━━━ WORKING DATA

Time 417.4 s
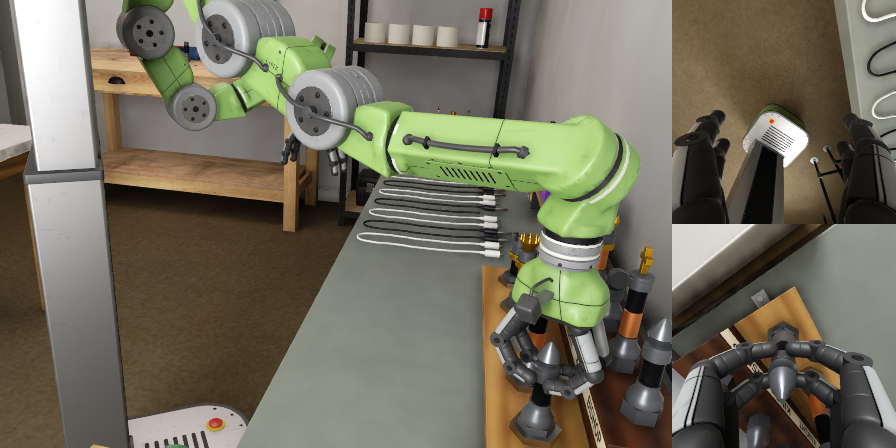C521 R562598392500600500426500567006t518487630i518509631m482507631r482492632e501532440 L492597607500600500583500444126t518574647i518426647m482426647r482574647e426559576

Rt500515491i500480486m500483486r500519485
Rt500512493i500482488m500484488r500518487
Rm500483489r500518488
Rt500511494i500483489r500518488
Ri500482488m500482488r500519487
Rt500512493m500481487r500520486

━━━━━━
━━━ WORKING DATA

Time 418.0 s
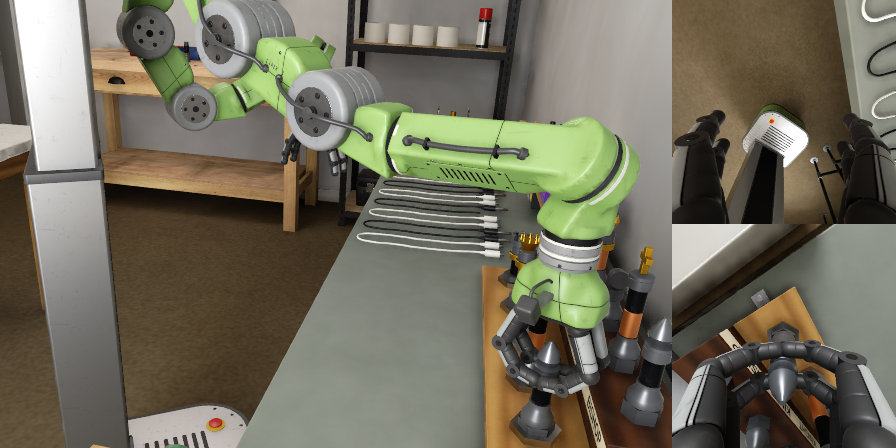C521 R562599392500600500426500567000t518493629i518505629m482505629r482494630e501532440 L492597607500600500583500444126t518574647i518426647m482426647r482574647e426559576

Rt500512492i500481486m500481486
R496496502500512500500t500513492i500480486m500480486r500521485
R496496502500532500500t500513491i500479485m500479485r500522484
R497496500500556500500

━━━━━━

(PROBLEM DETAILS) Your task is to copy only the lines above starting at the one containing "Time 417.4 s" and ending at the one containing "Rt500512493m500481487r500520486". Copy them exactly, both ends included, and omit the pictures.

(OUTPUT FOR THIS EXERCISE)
Time 417.4 s
C521 R562598392500600500426500567006t518487630i518509631m482507631r482492632e501532440 L492597607500600500583500444126t518574647i518426647m482426647r482574647e426559576

Rt500515491i500480486m500483486r500519485
Rt500512493i500482488m500484488r500518487
Rm500483489r500518488
Rt500511494i500483489r500518488
Ri500482488m500482488r500519487
Rt500512493m500481487r500520486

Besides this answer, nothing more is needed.